There is no doubt that malignant pleural mesothelioma (MPM) needs better
non-invasive and accurate prognostication (the ability to predict medical
outcomes of a treatment or disease) for several reasons, including but
not limited to the following: a median survival of 12 months with first
line therapy; a median survival of 24 months when treated in a multimodal
approach; a
staging system currently undergoing a major update, not to mention the diffuse
nature of the disease and its variable biology.
Better prognostication in MPM would mean the ability to better differentiate
among patients, hopefully at the time of
diagnosis. For patients with a poor prognostic, either palliative therapy or no
therapy may be appropriate. If prognostic factors indicate that long term
survival is possible, aggressive treatment or novel protocols would be
justified.
Typically, prognostication in MPM has been approached by studying many
variables, usually one at a time and at many centers, all with limited
numbers of patients. This is approach is problematic because prognostication
cannot function in a vacuum and the majority of these findings remain
unsubstantiated in other MPM populations. For example, Although MPM patients
tend to be older individuals who are frequently functionally impaired
and may have difficulty with aggressive therapy, there is still a significant
number of MPM patients with a favorable biology in a multimodal approach,
who benefit from intense therapy.
Such variables that can be studied can be purely clinical, such as patient
demographics that are frequently combined with standard laboratory values
including white blood cell count or platelet count. Other scientists have
focused on radiologic parameters by examining CT and
PET scans.
Some of the most advanced research being accomplished today uses a molecular
pathologic approach, by studying genomics, microRNA, epigenetics or proteomics
in order to define single or combinations of candidate prognostic biomarkers
from tissue or blood. The future of prognostic biomarkers in MPM will
most likely involve a multi-institutional consortium of centers which
will harvest tissue, blood and other specimens in a protocol using the
same standard operating procedures in order to minimize extraneous differences
which could lead to false positive results.

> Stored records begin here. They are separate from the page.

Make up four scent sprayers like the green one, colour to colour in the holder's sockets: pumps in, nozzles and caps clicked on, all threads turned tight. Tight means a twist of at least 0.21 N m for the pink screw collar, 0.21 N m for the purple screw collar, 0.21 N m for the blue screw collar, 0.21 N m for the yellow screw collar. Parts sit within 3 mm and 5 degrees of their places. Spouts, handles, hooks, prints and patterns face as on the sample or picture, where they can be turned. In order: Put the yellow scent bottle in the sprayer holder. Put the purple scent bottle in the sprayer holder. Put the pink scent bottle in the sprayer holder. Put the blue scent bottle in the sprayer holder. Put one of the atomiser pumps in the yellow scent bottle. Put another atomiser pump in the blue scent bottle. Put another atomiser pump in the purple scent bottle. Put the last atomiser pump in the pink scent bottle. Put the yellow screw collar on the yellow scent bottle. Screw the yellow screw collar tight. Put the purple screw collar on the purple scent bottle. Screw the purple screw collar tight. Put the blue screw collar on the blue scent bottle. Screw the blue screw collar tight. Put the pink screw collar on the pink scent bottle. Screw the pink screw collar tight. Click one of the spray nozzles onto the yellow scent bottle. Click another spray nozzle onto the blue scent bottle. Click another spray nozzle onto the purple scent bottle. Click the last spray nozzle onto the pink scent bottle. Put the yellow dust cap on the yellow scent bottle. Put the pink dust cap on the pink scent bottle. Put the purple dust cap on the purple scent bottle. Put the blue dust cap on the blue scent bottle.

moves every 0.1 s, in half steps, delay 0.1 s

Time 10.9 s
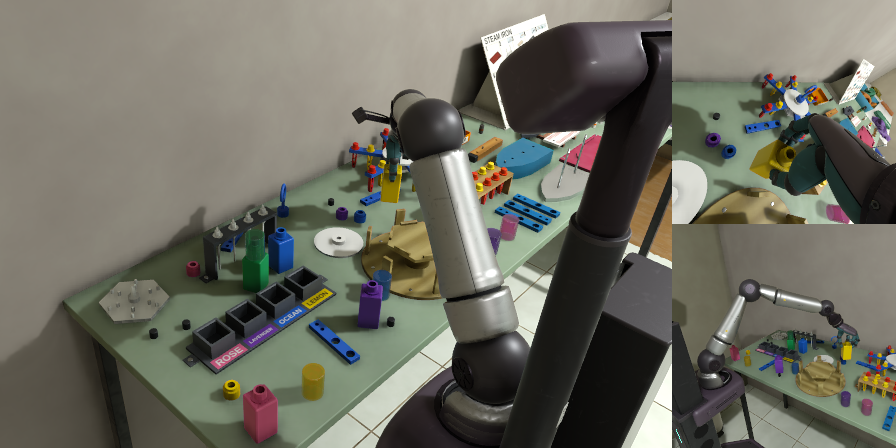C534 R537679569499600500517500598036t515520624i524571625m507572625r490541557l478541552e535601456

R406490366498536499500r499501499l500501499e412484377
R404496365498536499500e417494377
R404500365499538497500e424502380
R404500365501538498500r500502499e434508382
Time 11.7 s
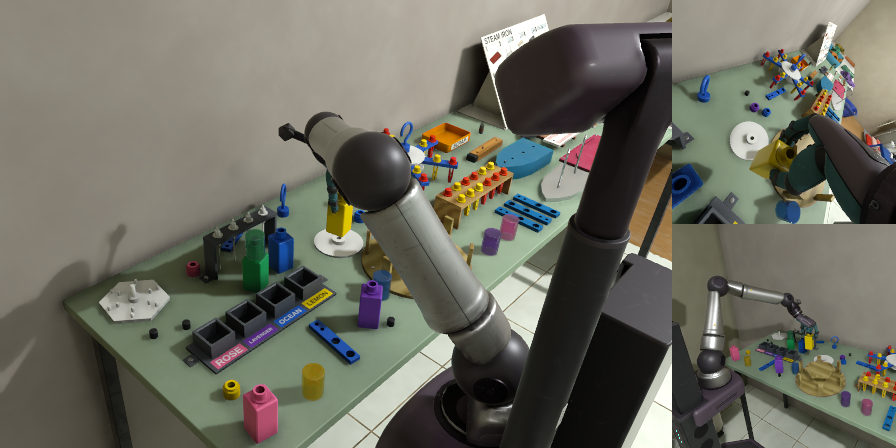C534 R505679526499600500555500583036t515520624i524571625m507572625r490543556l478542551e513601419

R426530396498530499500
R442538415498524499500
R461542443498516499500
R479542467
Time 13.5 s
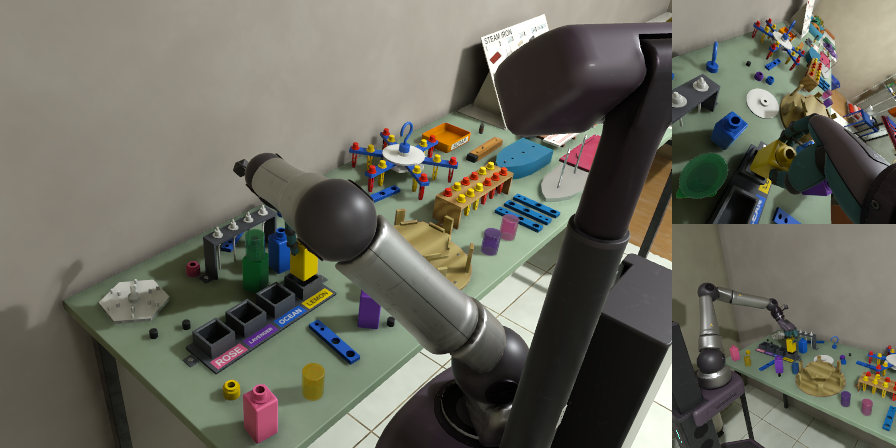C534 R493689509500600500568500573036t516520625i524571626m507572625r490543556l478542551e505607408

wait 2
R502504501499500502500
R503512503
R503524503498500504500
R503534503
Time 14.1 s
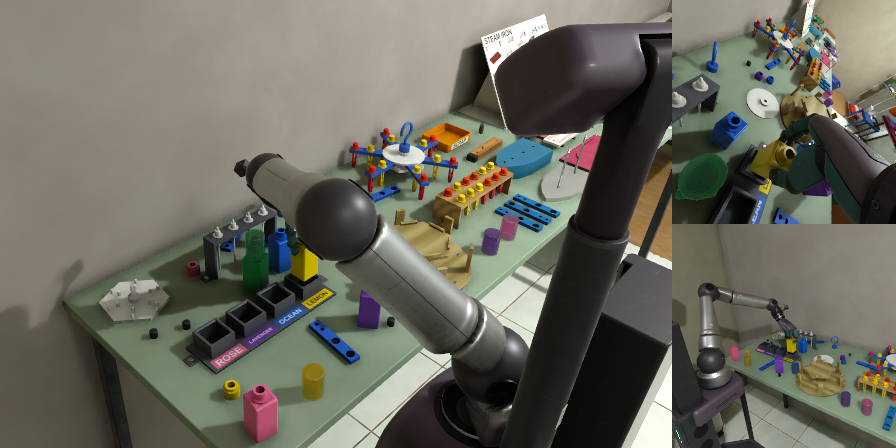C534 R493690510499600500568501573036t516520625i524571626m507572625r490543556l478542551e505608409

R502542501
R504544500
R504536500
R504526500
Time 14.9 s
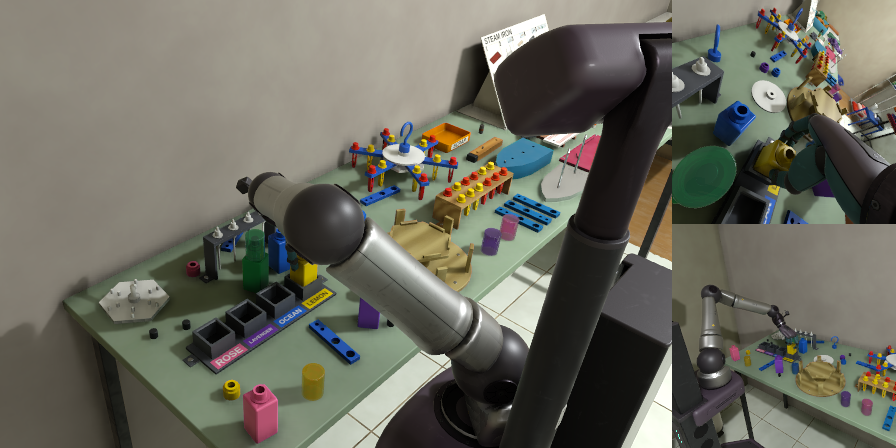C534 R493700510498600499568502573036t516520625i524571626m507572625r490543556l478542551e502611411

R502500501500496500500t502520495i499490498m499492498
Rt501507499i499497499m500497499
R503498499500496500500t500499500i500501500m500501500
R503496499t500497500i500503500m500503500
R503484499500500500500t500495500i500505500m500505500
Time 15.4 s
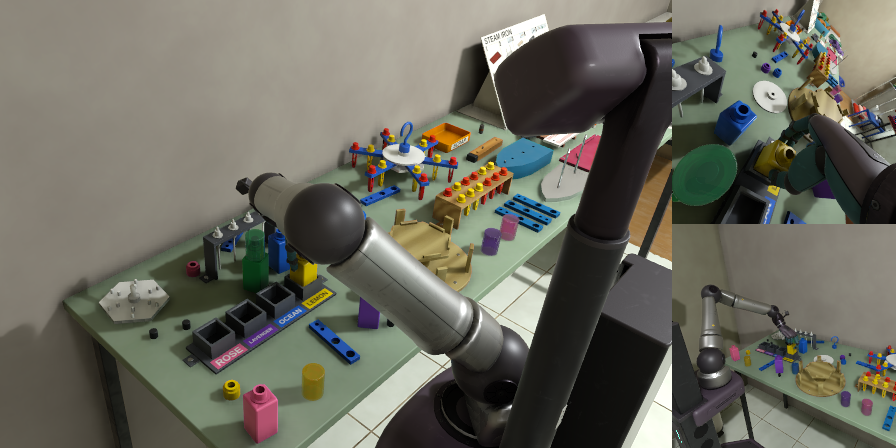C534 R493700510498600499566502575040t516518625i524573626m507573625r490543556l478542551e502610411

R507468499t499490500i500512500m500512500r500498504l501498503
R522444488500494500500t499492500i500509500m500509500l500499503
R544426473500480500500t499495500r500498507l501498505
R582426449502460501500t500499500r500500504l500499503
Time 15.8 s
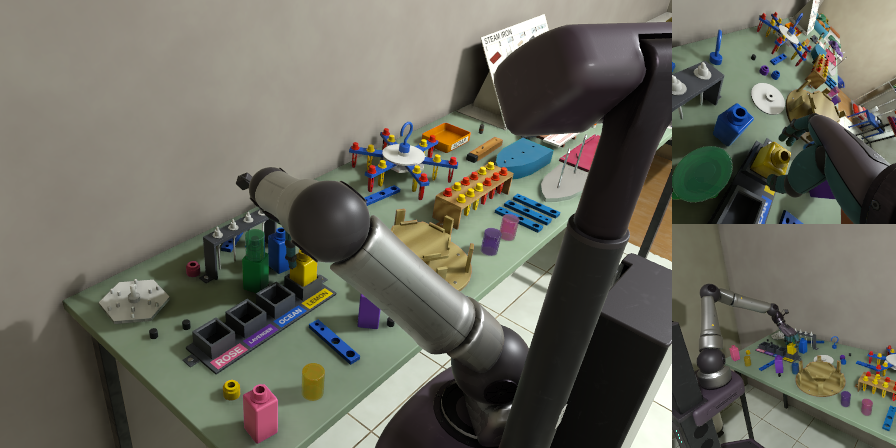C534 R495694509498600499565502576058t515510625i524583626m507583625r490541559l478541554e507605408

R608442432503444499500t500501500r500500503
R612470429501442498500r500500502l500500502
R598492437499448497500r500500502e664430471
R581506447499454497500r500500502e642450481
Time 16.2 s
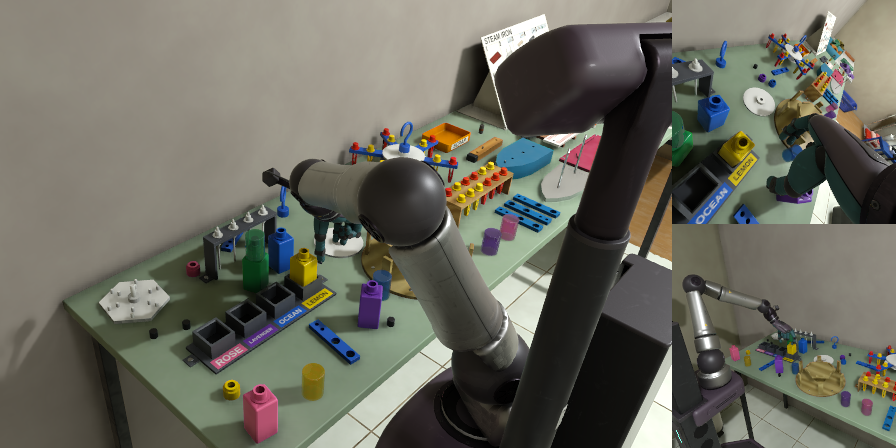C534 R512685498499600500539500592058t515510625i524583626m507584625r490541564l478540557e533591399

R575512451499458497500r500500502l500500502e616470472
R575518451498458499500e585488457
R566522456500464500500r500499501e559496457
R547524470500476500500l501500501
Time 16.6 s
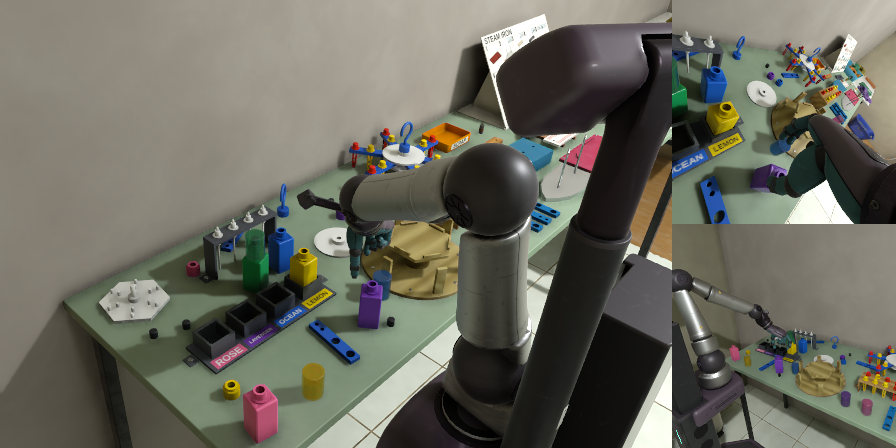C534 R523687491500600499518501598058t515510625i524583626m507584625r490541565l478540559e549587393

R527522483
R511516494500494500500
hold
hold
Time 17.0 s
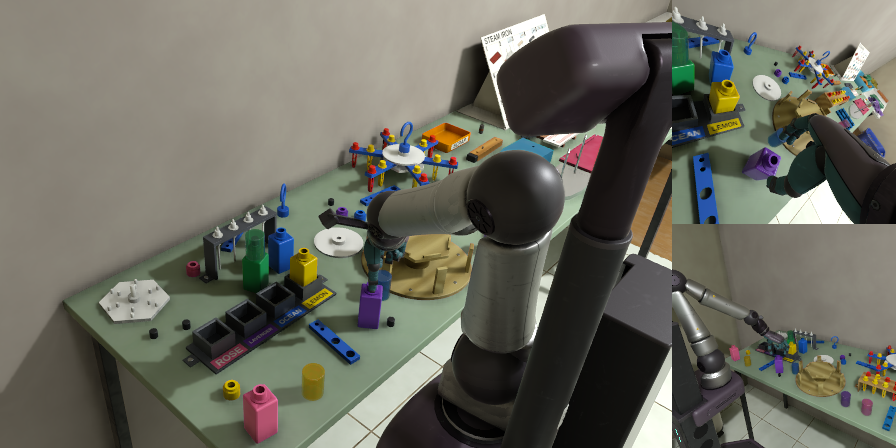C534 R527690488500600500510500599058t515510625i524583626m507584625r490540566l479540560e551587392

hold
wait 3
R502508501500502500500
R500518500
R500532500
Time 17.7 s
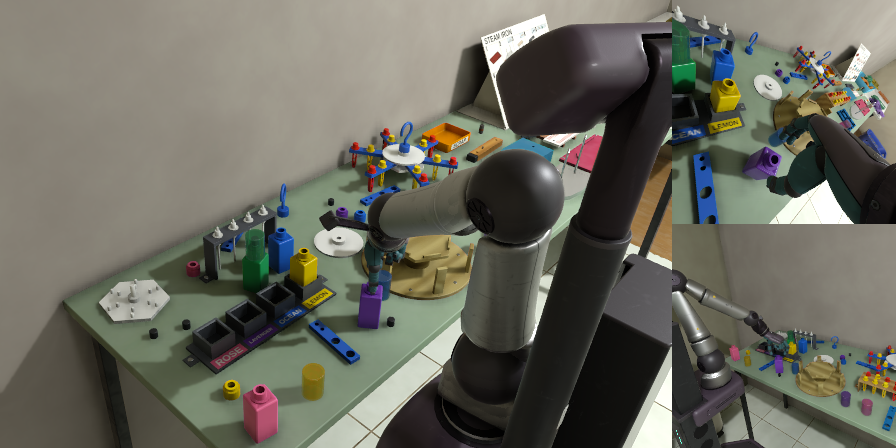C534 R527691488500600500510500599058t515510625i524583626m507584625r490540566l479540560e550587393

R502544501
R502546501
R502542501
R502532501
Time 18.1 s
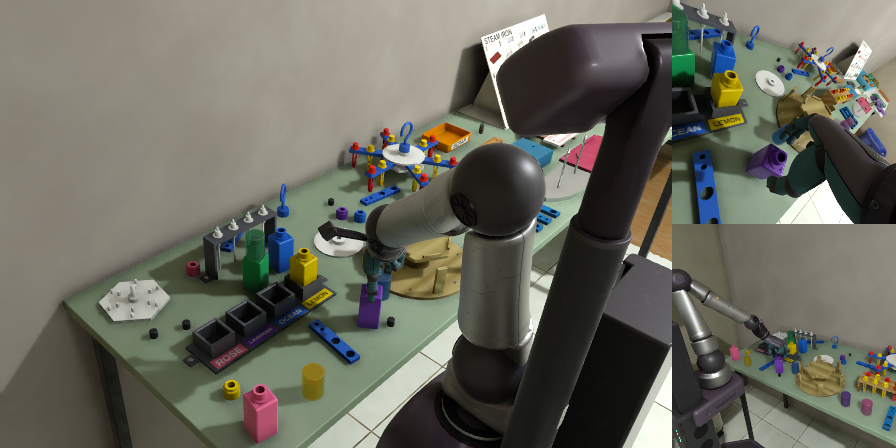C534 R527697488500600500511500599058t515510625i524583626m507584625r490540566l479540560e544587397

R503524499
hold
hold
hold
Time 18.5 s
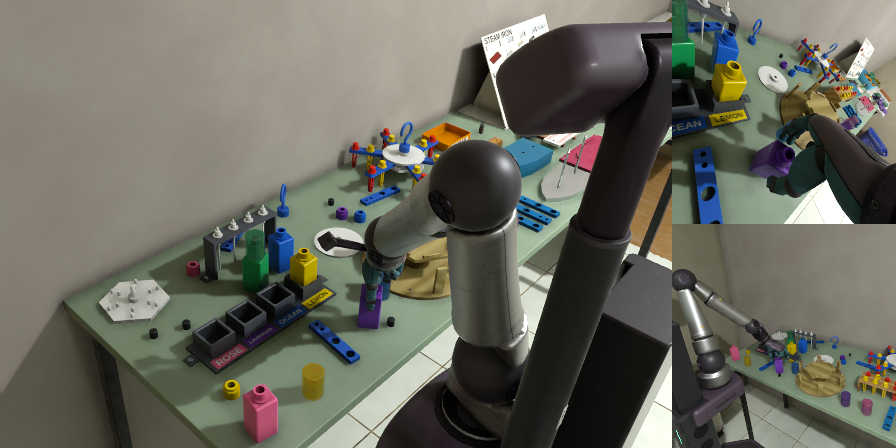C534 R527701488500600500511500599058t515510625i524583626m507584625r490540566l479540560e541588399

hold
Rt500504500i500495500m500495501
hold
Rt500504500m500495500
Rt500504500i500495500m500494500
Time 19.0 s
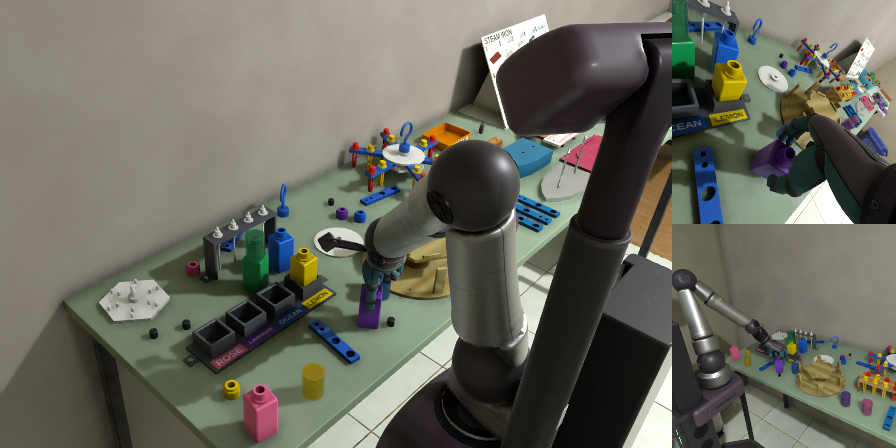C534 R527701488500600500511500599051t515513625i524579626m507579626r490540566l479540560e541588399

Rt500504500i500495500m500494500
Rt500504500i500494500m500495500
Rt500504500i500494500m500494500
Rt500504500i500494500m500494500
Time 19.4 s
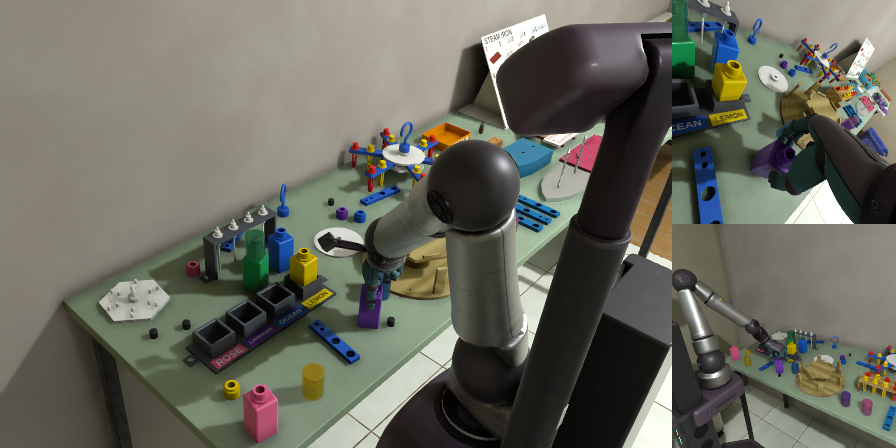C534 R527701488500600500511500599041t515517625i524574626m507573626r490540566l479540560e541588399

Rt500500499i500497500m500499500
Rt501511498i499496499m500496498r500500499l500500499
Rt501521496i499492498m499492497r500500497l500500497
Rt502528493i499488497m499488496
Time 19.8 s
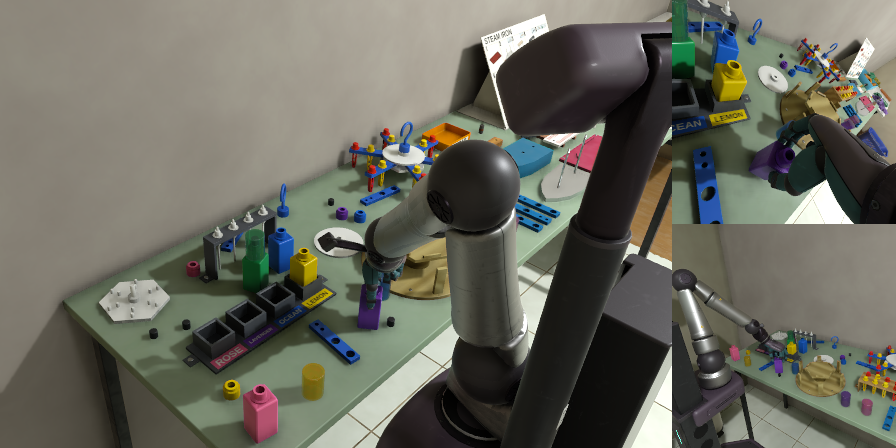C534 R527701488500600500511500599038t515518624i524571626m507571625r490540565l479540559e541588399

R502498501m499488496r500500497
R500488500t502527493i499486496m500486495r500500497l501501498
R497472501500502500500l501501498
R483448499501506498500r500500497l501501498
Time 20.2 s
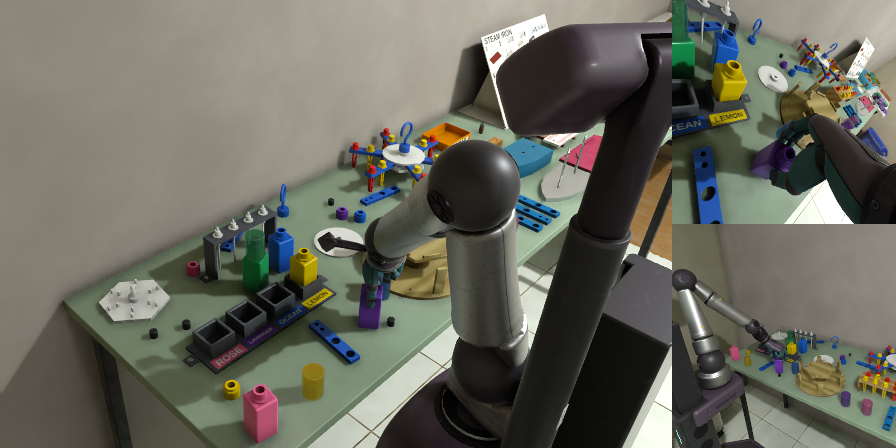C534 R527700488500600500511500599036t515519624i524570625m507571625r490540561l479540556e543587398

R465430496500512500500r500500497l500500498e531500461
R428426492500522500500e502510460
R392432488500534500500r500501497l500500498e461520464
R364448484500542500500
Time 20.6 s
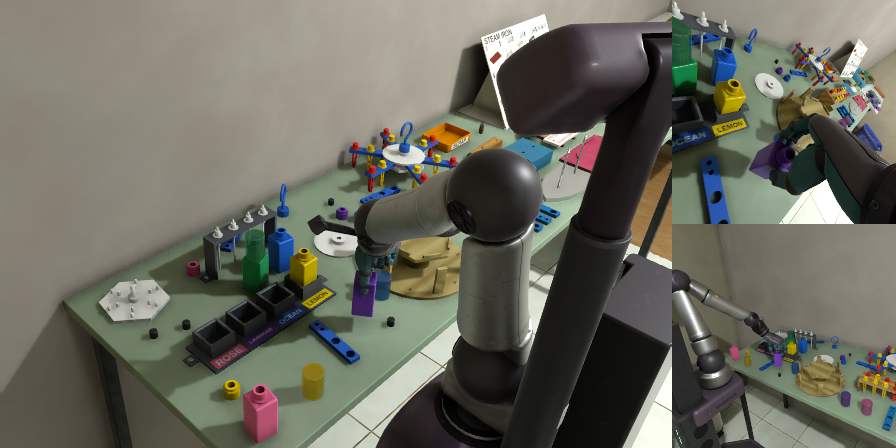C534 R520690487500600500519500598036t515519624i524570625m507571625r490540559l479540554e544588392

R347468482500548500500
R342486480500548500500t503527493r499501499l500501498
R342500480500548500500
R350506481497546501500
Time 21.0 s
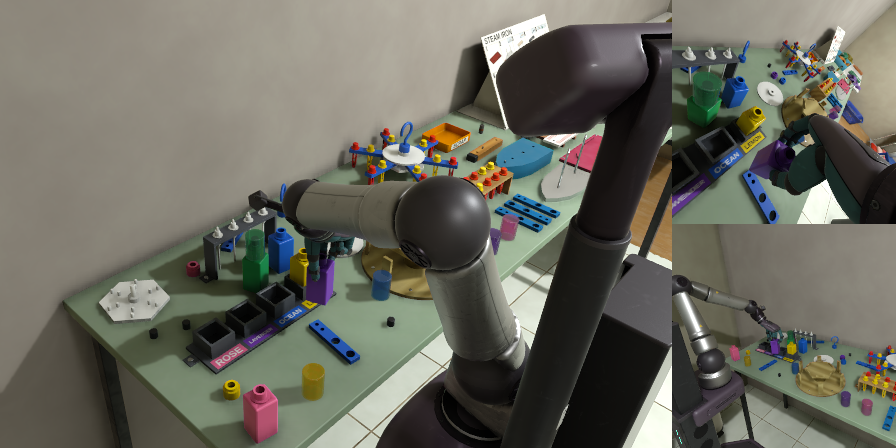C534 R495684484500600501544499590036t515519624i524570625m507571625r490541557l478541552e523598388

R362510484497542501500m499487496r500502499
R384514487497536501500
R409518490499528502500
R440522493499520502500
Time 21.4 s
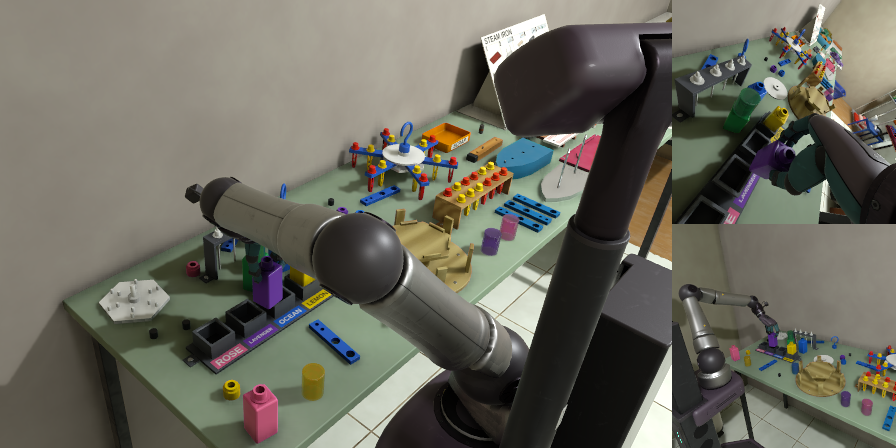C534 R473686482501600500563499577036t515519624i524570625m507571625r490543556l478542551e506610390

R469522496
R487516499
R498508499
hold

As new research platforms develop, it will be crucial to make sure that
an ongoing registry which incorporates solid demographics as well as documentation
of specimen archiving be available to the mesothelioma community. At this
time the National Mesothelioma Virtual Tissue Bank fulfills that role
in the United States, and is adding new sites to ensure that substances
and tissues for MPM prognostication will be available for continuing research.